Le Concert spirituel ne fut pas le seul lieu où se développa le genre symphonique ; il faut mentionner le rôle joué par La Pouplinière, financier-mécène, qui entretint un orchestre et donna des concerts privés ; le chevalier de Saint-Georges († 1799) dirigea les concerts du Cercle de l'harmonie. Et en 1769 fut fondée à l'hôtel de Soubise une nouvelle association rivale du Concert spirituel, le Concert des amateurs. Cette émulation marque la naissance du concert moderne.
Naturellement, la Révolution intervient dans le cours de cette évolution, et pour un temps reconvertit les quelques compositeurs qui, par conviction ou par opportunisme, se mettent à son service, en chantres de la jeune République. Ses grandes fêtes civiques, commémorations, apothéoses, demandent une musique « engagée », musclée, souvent à très gros effectifs, et dans le style « romain » qu'on affectionnait, c'est-à-dire d'une éloquence rude, massive et mâle.

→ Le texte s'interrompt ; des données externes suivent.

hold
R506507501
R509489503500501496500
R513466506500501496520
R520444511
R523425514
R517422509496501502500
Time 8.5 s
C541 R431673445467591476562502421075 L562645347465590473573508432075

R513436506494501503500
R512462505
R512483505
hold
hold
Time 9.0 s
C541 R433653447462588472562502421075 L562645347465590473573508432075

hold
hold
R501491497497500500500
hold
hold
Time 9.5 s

François-Joseph Gossec (1734-1829) est le compositeur officiel de la Révolution, tandis qu'Étienne-Nicolas Méhul (1763-1817), auteur du Chant du départ, Jean-François Lesueur (1760-1837), et Luigi Cherubini (1760-1842), contribuent de leur jeune talent aux musiques des fêtes publiques. Le souvenir de ces musiques également oubliées, peut-être injustement, prête souvent à l'ironie des musicographes, mais il est certain que cette esthétique du grandiose populaire ne sera pas sans influencer le romantisme.
Mais la vie musicale continue. Dissoute en 1793 et transformée d'abord en Institut national de musique, l'École royale de chant et de déclamation, fondée par Louis XVI en 1784, deviendra, en 1795, le Conservatoire de musique, où entre Lesueur et auquel collaborent Gossec, Grétry, Cherubini (qui en deviendra le directeur en 1822). Les théâtres rouvrent. Si l'« idée » révolutionnaire n'a pas suscité d'emblée une musique toute rénovée, elle a lancé dans tout le siècle qui suit une inquiétude de progrès. On peut dire que le XIXe siècle fleurira sur un terrain longuement préparé par le siècle précédent.